Only one thread at a time can own the lock for any given object. Thus if more than one thread tries to enter a section of code for which the lock must be acquired then only one thread will get the lock and all other threads will block. Note however that a thread can still execute a non-synchronized method or block of code even if the object is locked.

According to David Holmes, a synchronized non-static method locks the object to which the method belongs, on entry to the method and unlocks it on exit (well, if it already owns the lock - methods are reentrant - it actually increases and decreases the lock count respectively). The lock keeps all synchronized methods out of the object, not just other calls to that particular method. A statement:

synchronized (someObject) { /* crucial code */ }

locks the object someObject on entry to the statement and unlocks it on exit (or increases/decreases the count if its already owned). A synchronized instance method e.g.

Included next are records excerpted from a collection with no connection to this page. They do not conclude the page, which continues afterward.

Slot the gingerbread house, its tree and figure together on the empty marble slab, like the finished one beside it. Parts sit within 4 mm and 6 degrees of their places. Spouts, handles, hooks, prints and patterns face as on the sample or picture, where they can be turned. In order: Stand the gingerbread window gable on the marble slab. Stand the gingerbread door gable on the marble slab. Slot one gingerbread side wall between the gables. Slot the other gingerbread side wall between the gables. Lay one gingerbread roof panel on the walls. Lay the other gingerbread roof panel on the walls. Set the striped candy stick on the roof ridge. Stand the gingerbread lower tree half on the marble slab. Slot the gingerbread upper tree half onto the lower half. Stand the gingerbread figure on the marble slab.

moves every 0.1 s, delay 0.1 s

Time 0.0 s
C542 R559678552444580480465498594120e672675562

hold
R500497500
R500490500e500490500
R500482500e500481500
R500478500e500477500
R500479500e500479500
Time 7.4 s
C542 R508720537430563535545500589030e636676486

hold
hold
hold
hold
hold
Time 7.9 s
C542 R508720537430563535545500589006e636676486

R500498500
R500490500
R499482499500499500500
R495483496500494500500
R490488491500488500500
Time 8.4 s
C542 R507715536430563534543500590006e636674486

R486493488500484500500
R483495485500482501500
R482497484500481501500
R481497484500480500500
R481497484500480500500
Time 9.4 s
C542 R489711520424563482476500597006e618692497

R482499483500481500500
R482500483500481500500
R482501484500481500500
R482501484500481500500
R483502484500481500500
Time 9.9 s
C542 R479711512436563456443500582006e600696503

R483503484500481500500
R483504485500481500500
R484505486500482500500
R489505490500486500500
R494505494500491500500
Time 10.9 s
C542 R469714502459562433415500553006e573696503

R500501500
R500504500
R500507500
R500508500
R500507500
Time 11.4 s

synchronized doit() { /* crucial code */ }

is syntactic shorthand for:

doit() { synchronized(this){ /* crucial code */ } }

To protect access to static variables you must lock the class object - which is what a synchronized static method does. Alternatively in any method you can obtain a lock on the class object explicitly using

synchronized (getClass()) { /* crucial code */ }

When multiple threads are waiting to acquire the lock on an object the order in which the lock is assigned to a waiting thread is not defined.

One simple application would be queue with multiple threads adding work to be done to it, and multiple threads removing packets of work to do from it. So long as you synchronised the get and put methods, all threads can share the same queue safely.

In many applications is safe to have many reader threads simultaneously accessing a data structure, but only one writer thread. If there is a writer thread active, then all other reader and writer threads must be blocked. Arranging this is somewhat trickier that locking the entire datastructure for every read/write.